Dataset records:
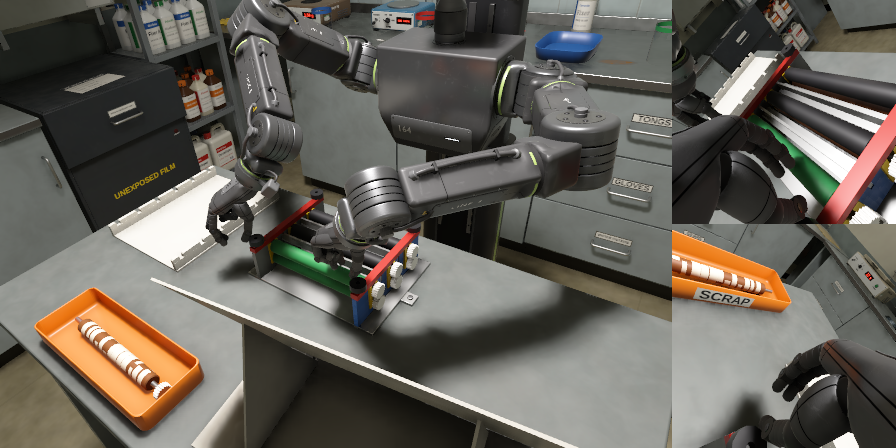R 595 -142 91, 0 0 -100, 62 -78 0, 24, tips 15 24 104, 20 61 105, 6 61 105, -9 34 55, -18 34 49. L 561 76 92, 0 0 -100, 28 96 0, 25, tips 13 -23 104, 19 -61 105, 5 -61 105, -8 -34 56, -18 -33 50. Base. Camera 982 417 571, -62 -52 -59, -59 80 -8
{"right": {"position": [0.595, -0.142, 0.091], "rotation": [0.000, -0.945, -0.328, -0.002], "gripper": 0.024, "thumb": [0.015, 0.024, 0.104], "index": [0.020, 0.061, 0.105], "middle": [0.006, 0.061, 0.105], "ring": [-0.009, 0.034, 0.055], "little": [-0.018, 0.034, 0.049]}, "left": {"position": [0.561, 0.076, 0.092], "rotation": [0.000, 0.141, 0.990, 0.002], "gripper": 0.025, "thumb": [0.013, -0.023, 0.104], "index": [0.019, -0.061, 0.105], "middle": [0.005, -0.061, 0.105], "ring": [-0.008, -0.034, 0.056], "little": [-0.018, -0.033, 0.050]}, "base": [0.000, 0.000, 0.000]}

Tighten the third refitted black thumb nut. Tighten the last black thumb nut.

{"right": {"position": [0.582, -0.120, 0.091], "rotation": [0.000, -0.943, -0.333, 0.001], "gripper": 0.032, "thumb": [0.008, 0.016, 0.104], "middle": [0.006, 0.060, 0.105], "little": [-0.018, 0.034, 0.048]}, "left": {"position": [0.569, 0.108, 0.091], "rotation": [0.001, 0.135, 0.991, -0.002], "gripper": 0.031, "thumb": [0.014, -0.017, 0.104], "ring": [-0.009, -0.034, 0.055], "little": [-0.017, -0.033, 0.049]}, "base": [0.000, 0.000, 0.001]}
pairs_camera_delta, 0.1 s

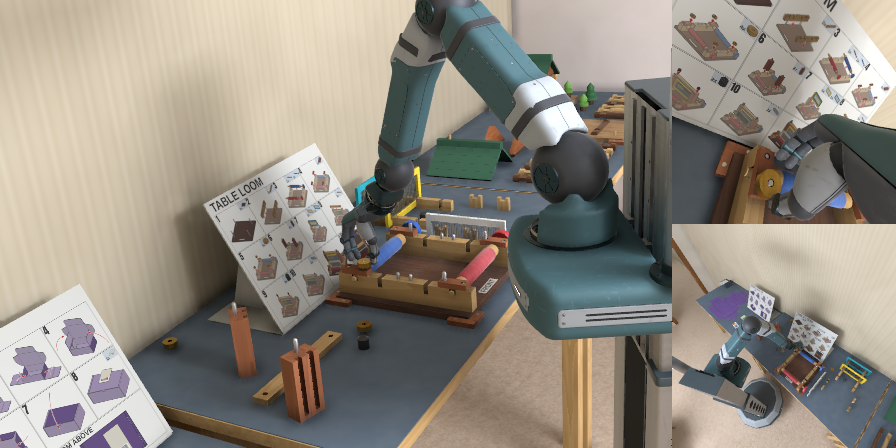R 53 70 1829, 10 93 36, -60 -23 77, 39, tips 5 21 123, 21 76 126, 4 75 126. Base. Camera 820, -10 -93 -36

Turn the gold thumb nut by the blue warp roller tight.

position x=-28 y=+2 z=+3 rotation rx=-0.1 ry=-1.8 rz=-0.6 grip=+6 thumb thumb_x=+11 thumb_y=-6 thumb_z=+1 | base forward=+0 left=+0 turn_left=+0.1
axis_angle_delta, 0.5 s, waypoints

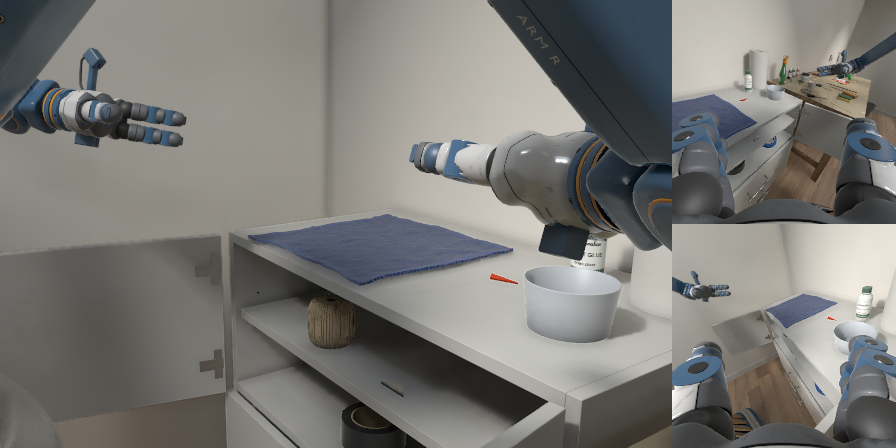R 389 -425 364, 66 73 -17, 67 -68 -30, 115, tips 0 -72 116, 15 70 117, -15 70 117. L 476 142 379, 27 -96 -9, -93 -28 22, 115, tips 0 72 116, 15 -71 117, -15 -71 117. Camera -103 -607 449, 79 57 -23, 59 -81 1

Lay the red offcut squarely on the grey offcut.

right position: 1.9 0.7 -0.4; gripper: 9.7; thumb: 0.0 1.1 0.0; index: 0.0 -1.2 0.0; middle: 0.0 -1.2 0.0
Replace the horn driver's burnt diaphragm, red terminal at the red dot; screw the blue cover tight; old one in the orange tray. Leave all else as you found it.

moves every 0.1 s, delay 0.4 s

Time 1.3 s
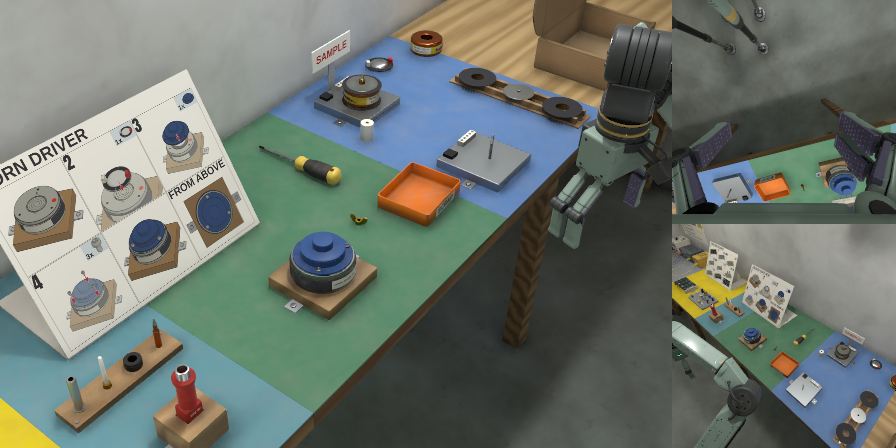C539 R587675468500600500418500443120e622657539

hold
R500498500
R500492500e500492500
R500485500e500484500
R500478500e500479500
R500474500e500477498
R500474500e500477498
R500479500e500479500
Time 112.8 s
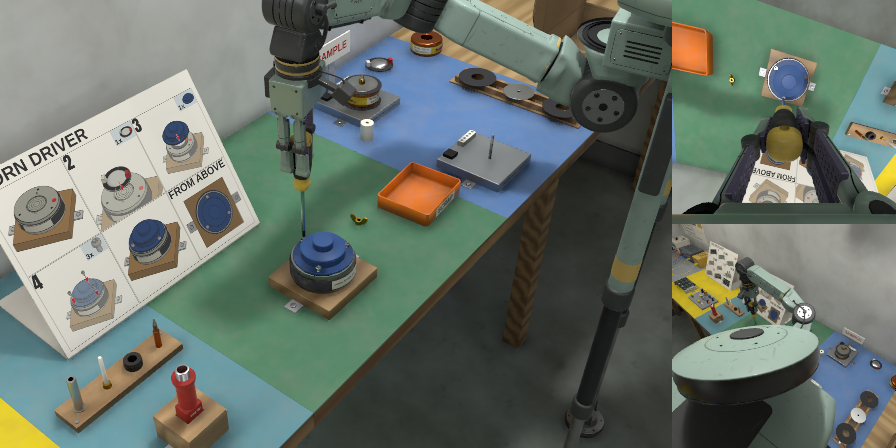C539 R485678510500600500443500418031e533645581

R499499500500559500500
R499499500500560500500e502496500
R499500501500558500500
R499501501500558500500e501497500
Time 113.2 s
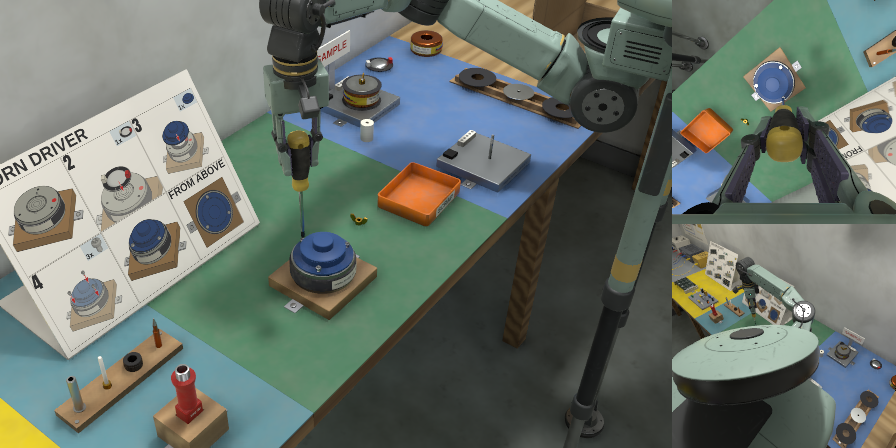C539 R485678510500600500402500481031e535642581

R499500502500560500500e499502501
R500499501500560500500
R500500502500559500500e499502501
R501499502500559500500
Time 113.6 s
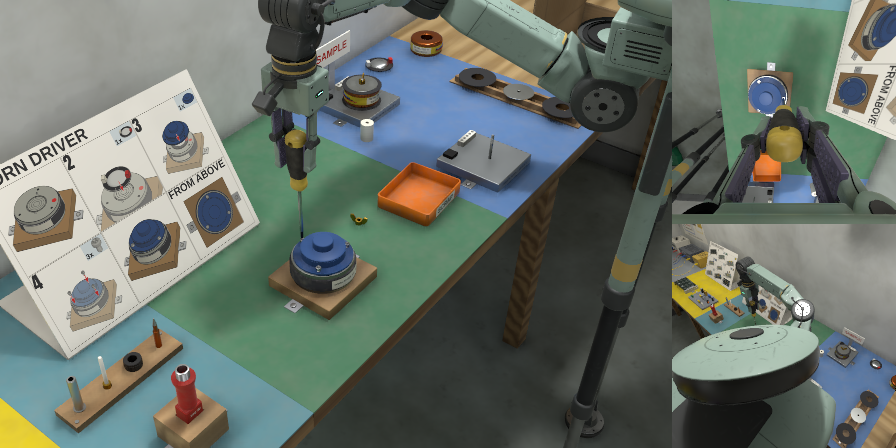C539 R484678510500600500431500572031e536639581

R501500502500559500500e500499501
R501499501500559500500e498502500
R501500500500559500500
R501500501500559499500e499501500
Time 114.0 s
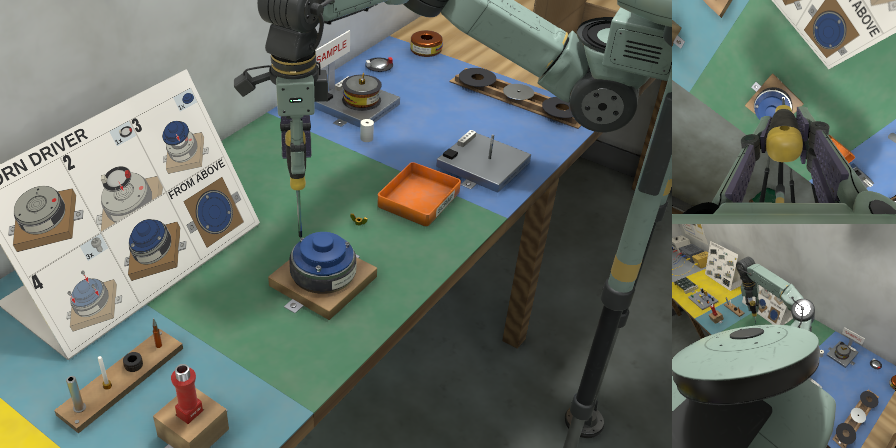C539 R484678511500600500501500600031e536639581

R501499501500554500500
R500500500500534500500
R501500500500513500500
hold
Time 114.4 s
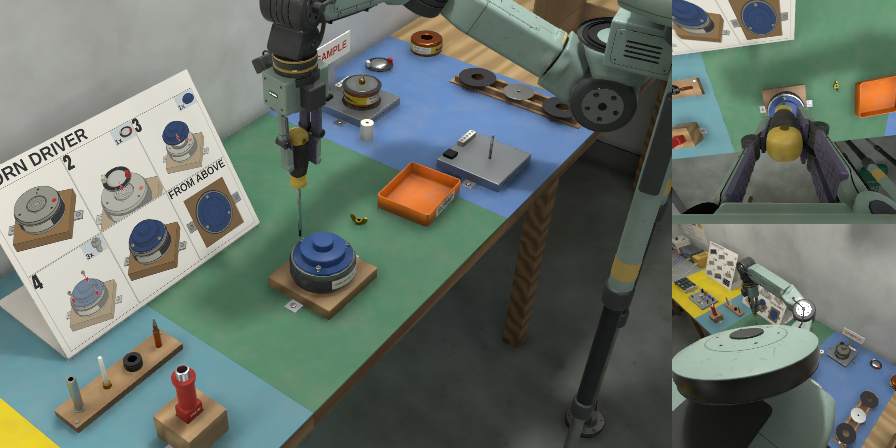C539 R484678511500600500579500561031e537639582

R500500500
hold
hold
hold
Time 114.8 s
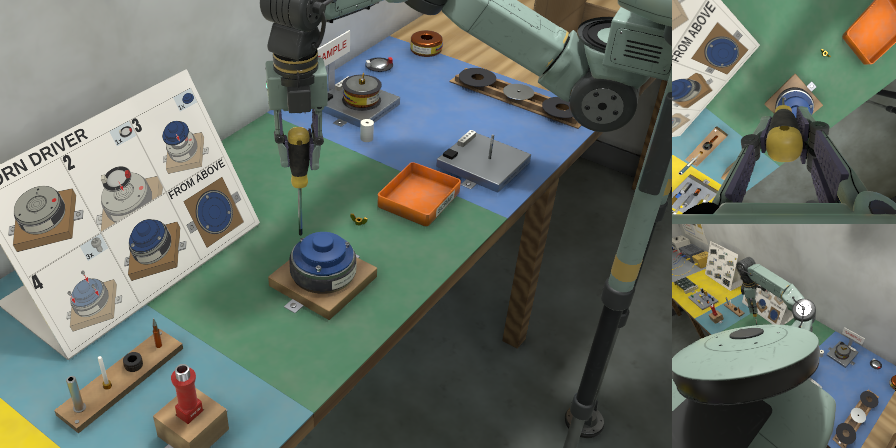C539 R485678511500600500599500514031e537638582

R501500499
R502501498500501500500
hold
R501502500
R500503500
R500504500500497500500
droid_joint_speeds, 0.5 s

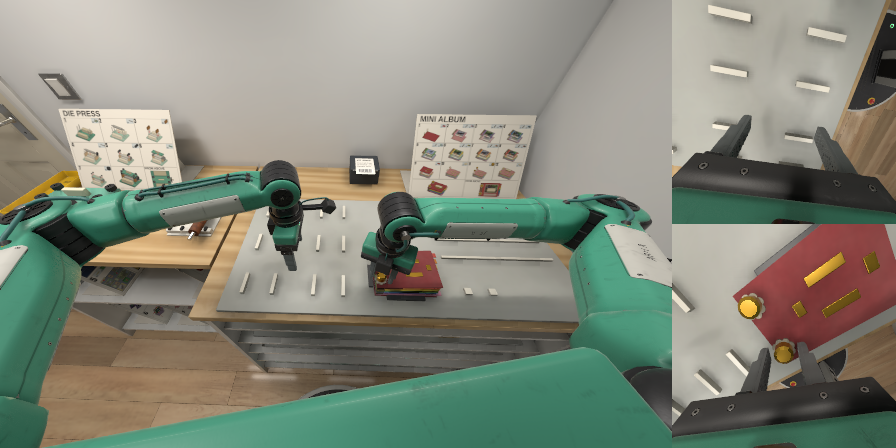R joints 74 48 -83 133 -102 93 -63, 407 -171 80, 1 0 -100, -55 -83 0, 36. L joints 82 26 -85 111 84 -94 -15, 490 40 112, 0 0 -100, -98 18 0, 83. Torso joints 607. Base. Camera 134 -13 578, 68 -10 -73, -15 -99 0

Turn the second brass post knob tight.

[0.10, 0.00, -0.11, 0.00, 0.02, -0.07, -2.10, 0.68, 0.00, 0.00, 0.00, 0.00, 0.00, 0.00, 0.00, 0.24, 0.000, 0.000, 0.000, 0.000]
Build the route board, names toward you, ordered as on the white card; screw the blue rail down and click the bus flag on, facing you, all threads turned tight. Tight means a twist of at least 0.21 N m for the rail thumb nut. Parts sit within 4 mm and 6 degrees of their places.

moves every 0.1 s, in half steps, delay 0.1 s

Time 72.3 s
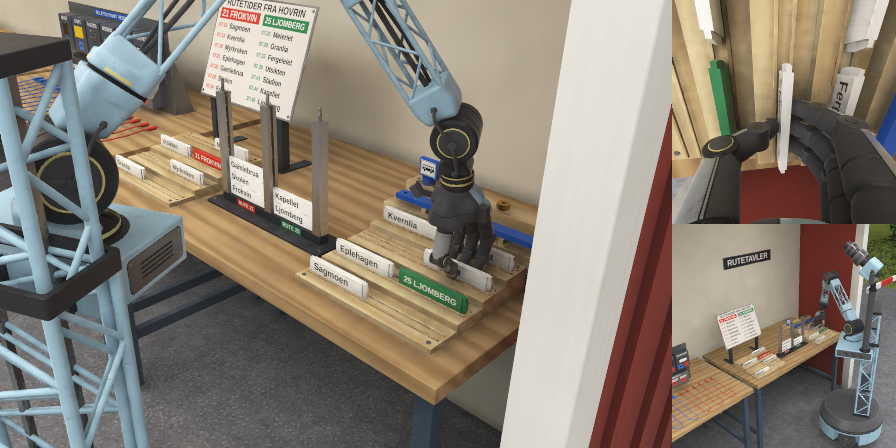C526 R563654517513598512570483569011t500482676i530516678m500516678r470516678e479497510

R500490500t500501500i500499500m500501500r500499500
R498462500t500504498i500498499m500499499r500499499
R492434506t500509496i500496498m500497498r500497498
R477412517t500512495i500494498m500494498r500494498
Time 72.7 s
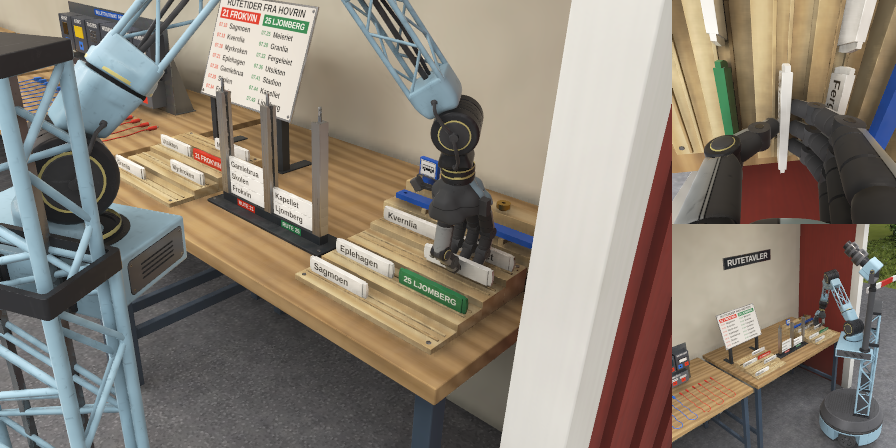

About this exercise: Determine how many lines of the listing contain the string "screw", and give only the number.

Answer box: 2